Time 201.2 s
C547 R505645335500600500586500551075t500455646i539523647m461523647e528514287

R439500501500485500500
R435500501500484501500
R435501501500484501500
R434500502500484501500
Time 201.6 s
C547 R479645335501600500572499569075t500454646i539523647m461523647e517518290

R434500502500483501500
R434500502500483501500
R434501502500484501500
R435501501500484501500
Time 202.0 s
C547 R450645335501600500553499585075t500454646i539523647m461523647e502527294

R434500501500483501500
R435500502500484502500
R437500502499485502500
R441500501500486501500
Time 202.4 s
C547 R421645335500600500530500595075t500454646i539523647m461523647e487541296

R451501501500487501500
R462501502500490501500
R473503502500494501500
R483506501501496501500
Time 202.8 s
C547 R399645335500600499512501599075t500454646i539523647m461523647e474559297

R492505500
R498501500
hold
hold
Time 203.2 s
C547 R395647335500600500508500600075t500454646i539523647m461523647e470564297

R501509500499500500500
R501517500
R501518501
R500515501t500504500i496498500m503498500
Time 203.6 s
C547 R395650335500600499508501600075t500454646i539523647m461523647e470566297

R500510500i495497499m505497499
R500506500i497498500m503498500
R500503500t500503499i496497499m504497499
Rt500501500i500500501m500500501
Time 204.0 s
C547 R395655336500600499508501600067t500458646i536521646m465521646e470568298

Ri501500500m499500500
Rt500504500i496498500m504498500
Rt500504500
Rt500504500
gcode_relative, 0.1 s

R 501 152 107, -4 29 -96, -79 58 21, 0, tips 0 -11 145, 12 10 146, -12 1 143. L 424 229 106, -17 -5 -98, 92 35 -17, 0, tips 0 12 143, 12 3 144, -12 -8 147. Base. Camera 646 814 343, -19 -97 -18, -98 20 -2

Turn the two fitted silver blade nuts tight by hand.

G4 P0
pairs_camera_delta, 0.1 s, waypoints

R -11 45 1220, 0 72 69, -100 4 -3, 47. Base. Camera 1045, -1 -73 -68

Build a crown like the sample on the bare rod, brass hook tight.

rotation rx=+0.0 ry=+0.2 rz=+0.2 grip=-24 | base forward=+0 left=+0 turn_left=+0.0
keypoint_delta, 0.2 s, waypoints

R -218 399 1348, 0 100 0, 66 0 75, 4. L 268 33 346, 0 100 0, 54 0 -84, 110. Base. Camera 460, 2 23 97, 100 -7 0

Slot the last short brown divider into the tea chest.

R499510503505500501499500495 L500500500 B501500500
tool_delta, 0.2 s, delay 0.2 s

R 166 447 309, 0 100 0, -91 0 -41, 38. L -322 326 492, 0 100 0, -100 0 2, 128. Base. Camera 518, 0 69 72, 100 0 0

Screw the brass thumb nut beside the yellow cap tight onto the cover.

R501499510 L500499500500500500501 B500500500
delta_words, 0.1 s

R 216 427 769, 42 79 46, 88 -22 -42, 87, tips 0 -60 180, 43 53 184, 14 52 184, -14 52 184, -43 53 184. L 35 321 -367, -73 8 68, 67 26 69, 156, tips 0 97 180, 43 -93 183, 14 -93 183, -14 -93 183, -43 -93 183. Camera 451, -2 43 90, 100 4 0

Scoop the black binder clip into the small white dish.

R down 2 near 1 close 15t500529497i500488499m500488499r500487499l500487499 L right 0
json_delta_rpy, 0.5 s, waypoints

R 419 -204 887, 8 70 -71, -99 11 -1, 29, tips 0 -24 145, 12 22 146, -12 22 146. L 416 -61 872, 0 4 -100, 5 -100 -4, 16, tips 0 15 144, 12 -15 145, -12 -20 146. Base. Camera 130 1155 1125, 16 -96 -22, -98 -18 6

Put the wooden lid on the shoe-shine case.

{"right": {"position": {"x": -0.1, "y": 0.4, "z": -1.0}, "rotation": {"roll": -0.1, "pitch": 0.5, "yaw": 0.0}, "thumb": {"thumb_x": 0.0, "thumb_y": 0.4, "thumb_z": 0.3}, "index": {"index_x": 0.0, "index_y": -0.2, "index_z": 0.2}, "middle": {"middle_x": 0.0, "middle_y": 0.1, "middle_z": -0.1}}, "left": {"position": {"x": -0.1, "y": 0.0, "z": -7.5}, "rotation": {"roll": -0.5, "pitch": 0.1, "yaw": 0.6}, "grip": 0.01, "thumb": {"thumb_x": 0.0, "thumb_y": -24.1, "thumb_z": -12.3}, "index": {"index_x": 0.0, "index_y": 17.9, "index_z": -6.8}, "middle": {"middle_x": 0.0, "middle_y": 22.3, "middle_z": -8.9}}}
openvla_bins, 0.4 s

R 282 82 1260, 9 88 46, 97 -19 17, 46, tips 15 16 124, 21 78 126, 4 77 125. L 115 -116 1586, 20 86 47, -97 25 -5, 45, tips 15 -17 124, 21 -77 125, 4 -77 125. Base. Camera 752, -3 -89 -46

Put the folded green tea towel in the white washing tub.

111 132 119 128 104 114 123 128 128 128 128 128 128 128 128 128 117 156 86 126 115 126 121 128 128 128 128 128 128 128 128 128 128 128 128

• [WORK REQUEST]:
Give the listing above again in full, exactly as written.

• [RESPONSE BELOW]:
Time 201.2 s
C547 R505645335500600500586500551075t500455646i539523647m461523647e528514287

R439500501500485500500
R435500501500484501500
R435501501500484501500
R434500502500484501500
Time 201.6 s
C547 R479645335501600500572499569075t500454646i539523647m461523647e517518290

R434500502500483501500
R434500502500483501500
R434501502500484501500
R435501501500484501500
Time 202.0 s
C547 R450645335501600500553499585075t500454646i539523647m461523647e502527294

R434500501500483501500
R435500502500484502500
R437500502499485502500
R441500501500486501500
Time 202.4 s
C547 R421645335500600500530500595075t500454646i539523647m461523647e487541296

R451501501500487501500
R462501502500490501500
R473503502500494501500
R483506501501496501500
Time 202.8 s
C547 R399645335500600499512501599075t500454646i539523647m461523647e474559297

R492505500
R498501500
hold
hold
Time 203.2 s
C547 R395647335500600500508500600075t500454646i539523647m461523647e470564297

R501509500499500500500
R501517500
R501518501
R500515501t500504500i496498500m503498500
Time 203.6 s
C547 R395650335500600499508501600075t500454646i539523647m461523647e470566297

R500510500i495497499m505497499
R500506500i497498500m503498500
R500503500t500503499i496497499m504497499
Rt500501500i500500501m500500501
Time 204.0 s
C547 R395655336500600499508501600067t500458646i536521646m465521646e470568298

Ri501500500m499500500
Rt500504500i496498500m504498500
Rt500504500
Rt500504500
gcode_relative, 0.1 s

R 501 152 107, -4 29 -96, -79 58 21, 0, tips 0 -11 145, 12 10 146, -12 1 143. L 424 229 106, -17 -5 -98, 92 35 -17, 0, tips 0 12 143, 12 3 144, -12 -8 147. Base. Camera 646 814 343, -19 -97 -18, -98 20 -2

Turn the two fitted silver blade nuts tight by hand.

G4 P0
pairs_camera_delta, 0.1 s, waypoints

R -11 45 1220, 0 72 69, -100 4 -3, 47. Base. Camera 1045, -1 -73 -68

Build a crown like the sample on the bare rod, brass hook tight.

rotation rx=+0.0 ry=+0.2 rz=+0.2 grip=-24 | base forward=+0 left=+0 turn_left=+0.0
keypoint_delta, 0.2 s, waypoints

R -218 399 1348, 0 100 0, 66 0 75, 4. L 268 33 346, 0 100 0, 54 0 -84, 110. Base. Camera 460, 2 23 97, 100 -7 0

Slot the last short brown divider into the tea chest.

R499510503505500501499500495 L500500500 B501500500
tool_delta, 0.2 s, delay 0.2 s

R 166 447 309, 0 100 0, -91 0 -41, 38. L -322 326 492, 0 100 0, -100 0 2, 128. Base. Camera 518, 0 69 72, 100 0 0

Screw the brass thumb nut beside the yellow cap tight onto the cover.

R501499510 L500499500500500500501 B500500500
delta_words, 0.1 s

R 216 427 769, 42 79 46, 88 -22 -42, 87, tips 0 -60 180, 43 53 184, 14 52 184, -14 52 184, -43 53 184. L 35 321 -367, -73 8 68, 67 26 69, 156, tips 0 97 180, 43 -93 183, 14 -93 183, -14 -93 183, -43 -93 183. Camera 451, -2 43 90, 100 4 0

Scoop the black binder clip into the small white dish.

R down 2 near 1 close 15t500529497i500488499m500488499r500487499l500487499 L right 0
json_delta_rpy, 0.5 s, waypoints

R 419 -204 887, 8 70 -71, -99 11 -1, 29, tips 0 -24 145, 12 22 146, -12 22 146. L 416 -61 872, 0 4 -100, 5 -100 -4, 16, tips 0 15 144, 12 -15 145, -12 -20 146. Base. Camera 130 1155 1125, 16 -96 -22, -98 -18 6

Put the wooden lid on the shoe-shine case.

{"right": {"position": {"x": -0.1, "y": 0.4, "z": -1.0}, "rotation": {"roll": -0.1, "pitch": 0.5, "yaw": 0.0}, "thumb": {"thumb_x": 0.0, "thumb_y": 0.4, "thumb_z": 0.3}, "index": {"index_x": 0.0, "index_y": -0.2, "index_z": 0.2}, "middle": {"middle_x": 0.0, "middle_y": 0.1, "middle_z": -0.1}}, "left": {"position": {"x": -0.1, "y": 0.0, "z": -7.5}, "rotation": {"roll": -0.5, "pitch": 0.1, "yaw": 0.6}, "grip": 0.01, "thumb": {"thumb_x": 0.0, "thumb_y": -24.1, "thumb_z": -12.3}, "index": {"index_x": 0.0, "index_y": 17.9, "index_z": -6.8}, "middle": {"middle_x": 0.0, "middle_y": 22.3, "middle_z": -8.9}}}
openvla_bins, 0.4 s

R 282 82 1260, 9 88 46, 97 -19 17, 46, tips 15 16 124, 21 78 126, 4 77 125. L 115 -116 1586, 20 86 47, -97 25 -5, 45, tips 15 -17 124, 21 -77 125, 4 -77 125. Base. Camera 752, -3 -89 -46

Put the folded green tea towel in the white washing tub.

111 132 119 128 104 114 123 128 128 128 128 128 128 128 128 128 117 156 86 126 115 126 121 128 128 128 128 128 128 128 128 128 128 128 128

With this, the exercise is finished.